Jokowi menepis keraguan itu dengan mengungkapkan bakal dibentuknya semacam badan otoritas yang mengurusi semua keperluan tersebut terpenuhi. Karena bukan tak mungkin, ada celah yang bisa dimainkan sehingga pihak tertentu bisa memborong sejumlah lahan untuk kepentingan bisnis kelompoknya. Ada penguasaan lahan yang bertendensi terjadinya monopoli oleh grup tertentu. Apakah ini memungkinkan?
Salah satu cara guna menghindarkan itu terjadi adalah tanah yang dibeli harus dibangun dalam jangka waktu dua tahun.

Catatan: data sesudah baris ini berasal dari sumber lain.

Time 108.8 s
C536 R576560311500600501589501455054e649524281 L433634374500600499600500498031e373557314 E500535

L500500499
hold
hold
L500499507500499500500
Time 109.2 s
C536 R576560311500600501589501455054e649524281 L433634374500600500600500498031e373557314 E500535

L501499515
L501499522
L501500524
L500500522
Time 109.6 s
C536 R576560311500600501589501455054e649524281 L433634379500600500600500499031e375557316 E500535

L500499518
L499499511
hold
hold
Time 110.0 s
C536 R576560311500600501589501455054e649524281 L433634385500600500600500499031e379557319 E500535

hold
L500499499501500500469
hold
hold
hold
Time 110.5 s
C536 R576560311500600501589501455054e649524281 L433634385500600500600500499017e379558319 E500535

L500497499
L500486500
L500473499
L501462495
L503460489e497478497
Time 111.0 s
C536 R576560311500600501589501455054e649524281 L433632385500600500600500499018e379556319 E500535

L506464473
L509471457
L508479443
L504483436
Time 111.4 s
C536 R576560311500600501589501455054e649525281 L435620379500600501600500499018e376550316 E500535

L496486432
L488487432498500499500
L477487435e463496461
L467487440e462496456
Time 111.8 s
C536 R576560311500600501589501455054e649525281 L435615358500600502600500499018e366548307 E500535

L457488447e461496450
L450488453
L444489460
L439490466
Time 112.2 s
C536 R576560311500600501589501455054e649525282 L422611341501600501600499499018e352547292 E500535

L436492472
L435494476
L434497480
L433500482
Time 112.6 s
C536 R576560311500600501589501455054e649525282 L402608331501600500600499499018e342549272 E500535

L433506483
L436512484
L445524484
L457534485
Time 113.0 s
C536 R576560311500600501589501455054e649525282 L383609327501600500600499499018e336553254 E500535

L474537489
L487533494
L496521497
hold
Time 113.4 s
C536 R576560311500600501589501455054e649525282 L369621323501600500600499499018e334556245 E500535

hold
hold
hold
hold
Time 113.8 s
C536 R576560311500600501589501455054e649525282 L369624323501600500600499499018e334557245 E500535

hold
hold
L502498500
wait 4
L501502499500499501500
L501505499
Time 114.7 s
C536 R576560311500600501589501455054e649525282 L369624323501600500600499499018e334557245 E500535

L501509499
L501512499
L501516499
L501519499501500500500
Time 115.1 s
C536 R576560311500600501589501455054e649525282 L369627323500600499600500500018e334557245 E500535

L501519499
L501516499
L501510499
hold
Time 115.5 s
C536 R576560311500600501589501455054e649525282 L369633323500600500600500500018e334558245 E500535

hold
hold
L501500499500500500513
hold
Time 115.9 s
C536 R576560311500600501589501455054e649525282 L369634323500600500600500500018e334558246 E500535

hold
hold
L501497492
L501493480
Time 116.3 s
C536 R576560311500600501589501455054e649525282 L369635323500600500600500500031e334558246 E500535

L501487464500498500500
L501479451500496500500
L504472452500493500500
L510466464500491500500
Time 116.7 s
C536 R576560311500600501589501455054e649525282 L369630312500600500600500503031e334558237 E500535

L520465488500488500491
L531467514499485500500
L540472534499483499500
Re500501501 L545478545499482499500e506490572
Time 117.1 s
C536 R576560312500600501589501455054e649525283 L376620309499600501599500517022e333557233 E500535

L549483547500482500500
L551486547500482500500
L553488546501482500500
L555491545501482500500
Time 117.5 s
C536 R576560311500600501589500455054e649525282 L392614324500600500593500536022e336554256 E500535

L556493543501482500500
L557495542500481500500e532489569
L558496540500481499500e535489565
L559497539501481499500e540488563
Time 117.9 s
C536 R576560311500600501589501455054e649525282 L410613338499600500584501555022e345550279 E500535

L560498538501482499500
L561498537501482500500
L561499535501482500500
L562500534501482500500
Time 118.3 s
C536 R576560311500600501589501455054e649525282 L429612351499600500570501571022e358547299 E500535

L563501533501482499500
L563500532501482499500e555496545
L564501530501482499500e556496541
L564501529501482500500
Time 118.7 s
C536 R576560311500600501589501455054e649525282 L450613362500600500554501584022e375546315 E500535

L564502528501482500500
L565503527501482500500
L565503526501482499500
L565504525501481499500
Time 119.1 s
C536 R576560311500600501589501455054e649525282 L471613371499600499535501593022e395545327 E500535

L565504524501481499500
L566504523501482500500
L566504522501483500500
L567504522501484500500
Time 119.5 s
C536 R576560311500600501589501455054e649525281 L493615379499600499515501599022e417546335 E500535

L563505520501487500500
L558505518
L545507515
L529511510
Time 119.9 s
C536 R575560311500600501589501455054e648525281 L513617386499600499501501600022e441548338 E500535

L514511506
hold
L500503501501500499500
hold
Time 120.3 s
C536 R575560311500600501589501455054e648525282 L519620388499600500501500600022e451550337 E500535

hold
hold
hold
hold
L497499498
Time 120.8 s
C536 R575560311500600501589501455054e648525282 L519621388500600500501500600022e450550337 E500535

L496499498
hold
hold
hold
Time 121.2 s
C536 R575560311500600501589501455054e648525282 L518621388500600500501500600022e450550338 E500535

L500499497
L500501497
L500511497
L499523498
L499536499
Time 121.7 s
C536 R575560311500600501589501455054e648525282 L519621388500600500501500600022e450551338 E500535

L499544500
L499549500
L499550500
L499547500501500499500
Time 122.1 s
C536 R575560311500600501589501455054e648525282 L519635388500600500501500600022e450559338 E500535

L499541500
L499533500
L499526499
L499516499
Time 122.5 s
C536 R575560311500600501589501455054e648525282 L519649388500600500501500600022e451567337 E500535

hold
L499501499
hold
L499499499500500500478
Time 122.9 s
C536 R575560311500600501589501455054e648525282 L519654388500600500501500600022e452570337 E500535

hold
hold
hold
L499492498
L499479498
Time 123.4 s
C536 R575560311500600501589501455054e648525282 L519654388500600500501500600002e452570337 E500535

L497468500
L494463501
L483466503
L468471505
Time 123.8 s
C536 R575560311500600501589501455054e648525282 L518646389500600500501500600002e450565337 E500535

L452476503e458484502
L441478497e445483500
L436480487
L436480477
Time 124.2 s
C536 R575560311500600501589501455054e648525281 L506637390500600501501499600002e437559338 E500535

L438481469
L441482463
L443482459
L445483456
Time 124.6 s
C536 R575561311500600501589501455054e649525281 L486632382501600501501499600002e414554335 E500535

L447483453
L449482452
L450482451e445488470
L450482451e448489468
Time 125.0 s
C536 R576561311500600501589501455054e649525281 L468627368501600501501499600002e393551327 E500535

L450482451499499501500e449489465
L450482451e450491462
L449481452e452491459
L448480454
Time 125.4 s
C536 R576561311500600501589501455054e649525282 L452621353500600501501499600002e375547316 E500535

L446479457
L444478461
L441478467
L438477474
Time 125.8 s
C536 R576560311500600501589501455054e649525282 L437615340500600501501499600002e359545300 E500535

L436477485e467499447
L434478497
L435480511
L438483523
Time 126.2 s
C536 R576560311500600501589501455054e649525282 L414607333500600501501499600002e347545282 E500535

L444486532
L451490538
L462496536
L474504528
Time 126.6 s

Pola ini memungkinkan tidak ada lahan yang menganggur usai dibeli pihak swasta. Pola ini juga bisa meniadakan permainan harga.
Nah, badan otoritas inilah yang akan membuat persyaratannya, melengkapi hak dan kewajiban pembelian dan penjualan lahan. Kepastian hukum dan aturan jual-beli ini mesti dituntaskan secara paripurna. Harus diminimalisasikan adanya celah permasalahan hukum atau gugat-menggugat pada kemudian hari. Sebab, kita telah memiliki acuan UU No 5/1960 tentang Peraturan Dasar Pokok-Pokok Agraria. Jangan sampai, penjualan lahan ke masyarakat secara langsung itu bertentangan dengan UU yang ada.
Apakah menurut hukum agraria lahan negara dibolehkan dijual kepada swasta atau individu masyarakat atau pihak lain? Penjelasannya diperlukan karena bisa berdampak pada minat masyarakat membeli. Buat apa membeli bila tidak bisa memiliki? Badan otoritas yang akan dibentuk tadi mesti mendefinisikan secara perinci apa maksud lahan negara yang dijual kepada swasta.
Kepastian hukum atas status lahan jelas berdampak pada seberapa besar minat masyarakat nantinya untuk membeli. Bila dilihat dari sisi konsep, ibu kota baru itu benar-benar bisa menjadi impian untuk hunian dan tempat tinggal.
Ibu kota baru ini memang dirancang menjadi area yang sehat, ramah keluarga, ramah anak, ramah pendidikan, dengan fasilitas infrastruktur yang paripurna kelas ibu kota negara. Sarana dan prasarana transportasi berkonsep mobilitas massal yang menggunakan moda ramah lingkungan. Terbayang hidup di ibu kota baru tanpa polusi dan kemacetan.
Namun, pemindahan ibu kota ini bukanlah sekadar memindahkan kantor pemerintahan. Ibu kota baru ini diharapkan bisa menjadi magnet baru tumbuhnya pusat-pusat perekonomian. Kita tentu berharap, magnet yang mewujud adalah gaya menarik, bukan gaya menolak. Ibu kota baru harus memberi daya tarik bagi masyarakat untuk menggerakkan perekonomian nasional.